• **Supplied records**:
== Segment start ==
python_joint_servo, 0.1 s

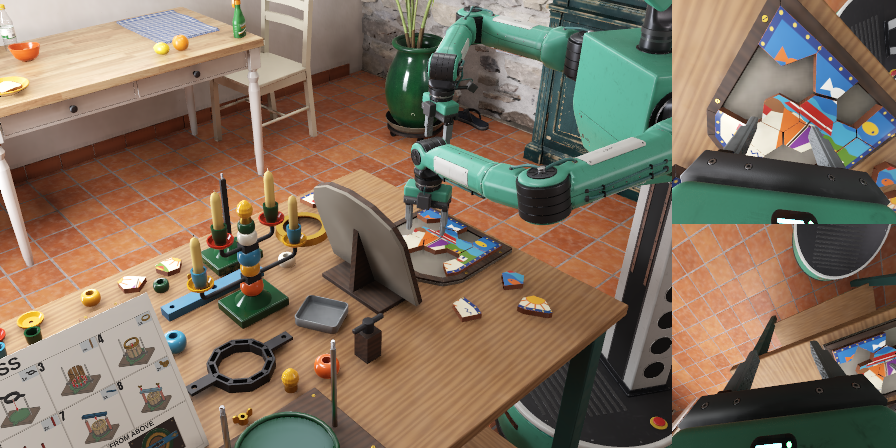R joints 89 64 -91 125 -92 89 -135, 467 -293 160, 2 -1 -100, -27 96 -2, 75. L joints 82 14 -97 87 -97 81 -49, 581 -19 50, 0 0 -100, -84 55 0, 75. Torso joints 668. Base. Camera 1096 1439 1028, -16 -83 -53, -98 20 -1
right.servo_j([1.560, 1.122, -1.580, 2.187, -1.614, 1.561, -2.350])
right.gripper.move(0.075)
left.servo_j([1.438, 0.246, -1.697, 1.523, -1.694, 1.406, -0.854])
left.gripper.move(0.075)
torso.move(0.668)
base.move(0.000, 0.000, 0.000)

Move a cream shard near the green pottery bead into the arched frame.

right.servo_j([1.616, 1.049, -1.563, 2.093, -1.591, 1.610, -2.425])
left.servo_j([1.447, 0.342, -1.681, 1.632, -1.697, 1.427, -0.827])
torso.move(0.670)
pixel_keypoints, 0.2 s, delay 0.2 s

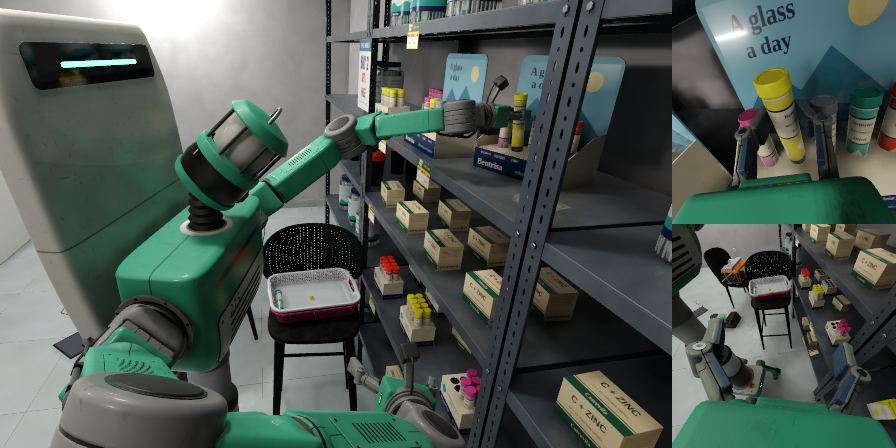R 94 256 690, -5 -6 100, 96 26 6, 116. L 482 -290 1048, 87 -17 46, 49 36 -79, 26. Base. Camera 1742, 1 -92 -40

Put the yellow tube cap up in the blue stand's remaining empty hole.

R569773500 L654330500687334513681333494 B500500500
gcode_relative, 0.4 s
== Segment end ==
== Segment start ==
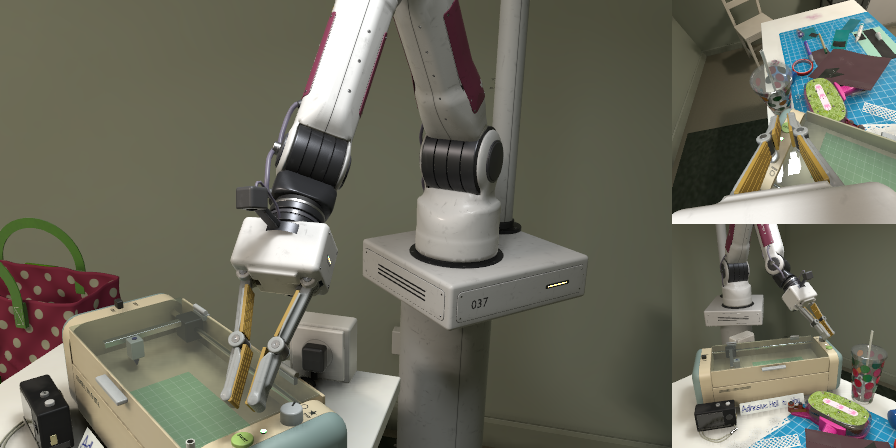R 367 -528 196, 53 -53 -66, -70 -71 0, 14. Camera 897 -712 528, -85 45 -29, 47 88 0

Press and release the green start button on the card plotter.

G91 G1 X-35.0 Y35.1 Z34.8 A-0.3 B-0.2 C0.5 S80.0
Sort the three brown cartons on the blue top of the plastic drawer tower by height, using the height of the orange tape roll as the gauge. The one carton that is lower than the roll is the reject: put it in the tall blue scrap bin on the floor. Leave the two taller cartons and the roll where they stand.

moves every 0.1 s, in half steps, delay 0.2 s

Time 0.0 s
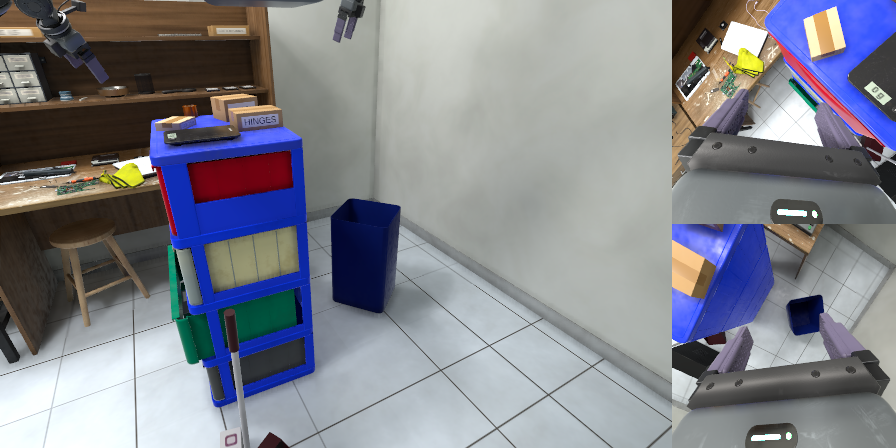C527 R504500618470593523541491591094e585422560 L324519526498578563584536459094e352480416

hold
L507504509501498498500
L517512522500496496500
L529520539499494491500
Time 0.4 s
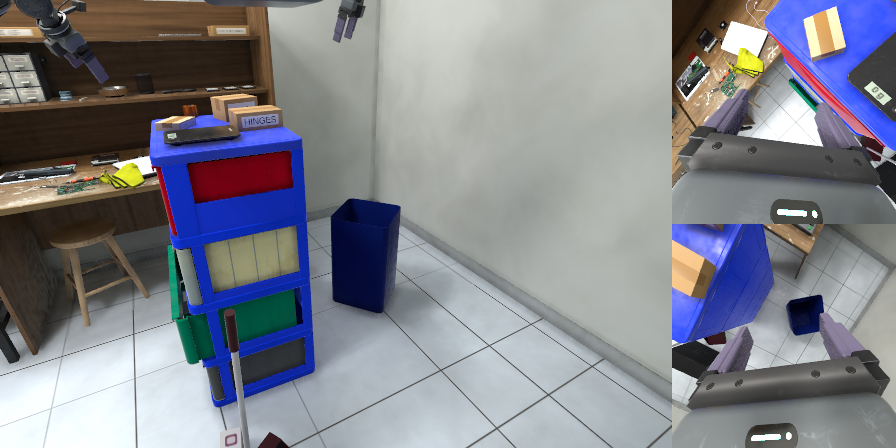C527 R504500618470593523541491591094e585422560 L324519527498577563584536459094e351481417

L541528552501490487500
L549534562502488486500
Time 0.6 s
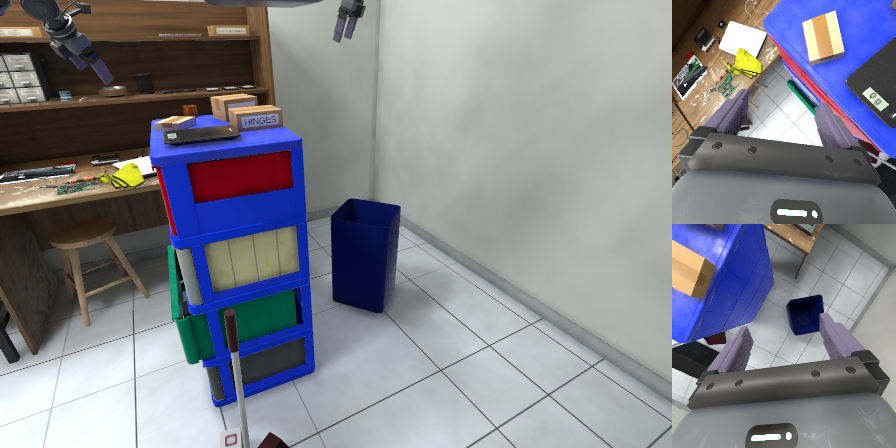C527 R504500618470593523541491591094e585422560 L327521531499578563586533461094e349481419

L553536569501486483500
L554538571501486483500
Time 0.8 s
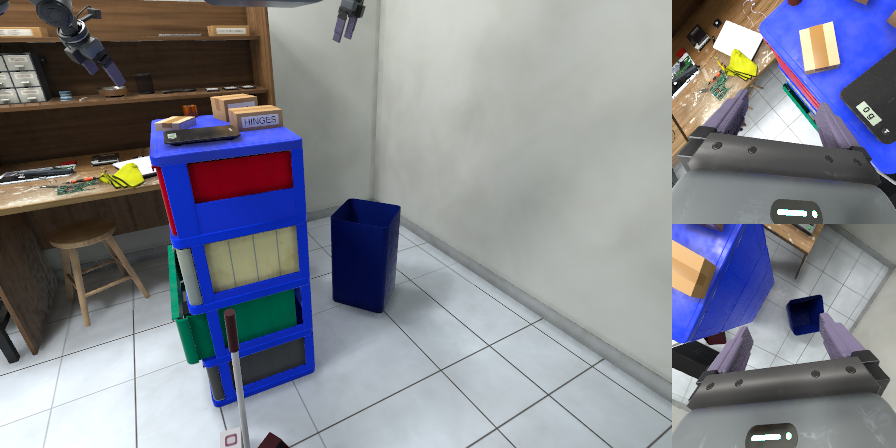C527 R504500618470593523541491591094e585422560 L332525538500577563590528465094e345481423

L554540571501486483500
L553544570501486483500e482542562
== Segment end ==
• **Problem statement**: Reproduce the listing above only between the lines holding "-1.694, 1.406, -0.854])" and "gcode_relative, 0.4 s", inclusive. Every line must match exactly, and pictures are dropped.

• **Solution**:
left.servo_j([1.438, 0.246, -1.697, 1.523, -1.694, 1.406, -0.854])
left.gripper.move(0.075)
torso.move(0.668)
base.move(0.000, 0.000, 0.000)

Move a cream shard near the green pottery bead into the arched frame.

right.servo_j([1.616, 1.049, -1.563, 2.093, -1.591, 1.610, -2.425])
left.servo_j([1.447, 0.342, -1.681, 1.632, -1.697, 1.427, -0.827])
torso.move(0.670)
pixel_keypoints, 0.2 s, delay 0.2 s

R 94 256 690, -5 -6 100, 96 26 6, 116. L 482 -290 1048, 87 -17 46, 49 36 -79, 26. Base. Camera 1742, 1 -92 -40

Put the yellow tube cap up in the blue stand's remaining empty hole.

R569773500 L654330500687334513681333494 B500500500
gcode_relative, 0.4 s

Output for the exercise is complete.